Indexes & Performance¶

Without indexes , your queries scan every row in the table That's fine for 100 users. Awful for 100,000. Catastrophic for 10 million and you might as well just SELECT * FROM pain because your users will timeout waiting for pages to load while Postgres grinds through sequential scans like it's 1985 and nobody told it about the internet yet

B-tree indexes - the default for a reason¶

B-tree (balanced tree) is the default index type in Postgres and handles most scenarios: equality checks (WHERE id = 5), range queries (WHERE created_at > '2024-01-01'), sorting (ORDER BY email), and pattern matching with prefix wildcards (WHERE email LIKE 'ali@%').

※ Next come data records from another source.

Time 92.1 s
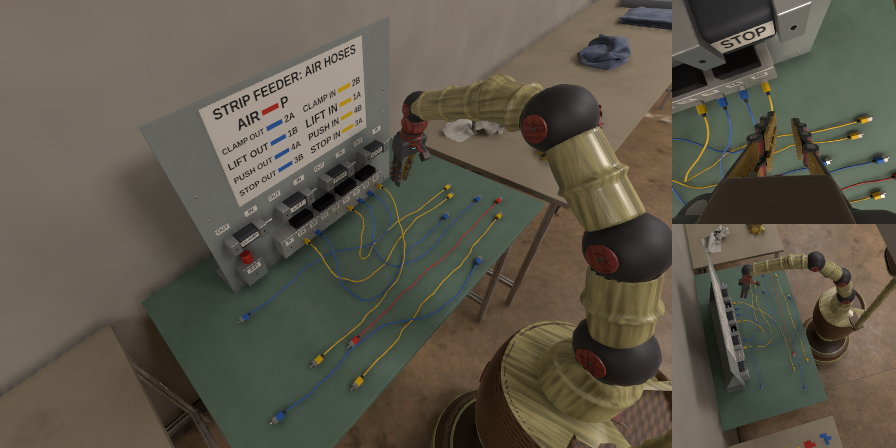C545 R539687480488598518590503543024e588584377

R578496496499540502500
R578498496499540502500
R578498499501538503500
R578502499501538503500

It maintains sorted order in a tree structure where each node points to child nodes, reducing search from O(n) sequential scan to O(log n) tree traversal

-- Create a B-tree index (implicit - this is the default)
CREATE INDEX idx_users_email ON app.users (email);

-- Explicit B-tree (same thing , just spelling it out)
CREATE INDEX idx_users_created_at ON app.users USING BTREE (created_at);

-- Multi-column (composite) index - column order matters
CREATE INDEX idx_users_role_created ON app.users (role, created_at);
-- This index helps: WHERE role = 'admin' AND created_at > '2024-01-01'
-- This index helps: WHERE role = 'admin' ORDER BY created_at
-- This index does NOT help: WHERE created_at > '2024-01-01' (role not in query)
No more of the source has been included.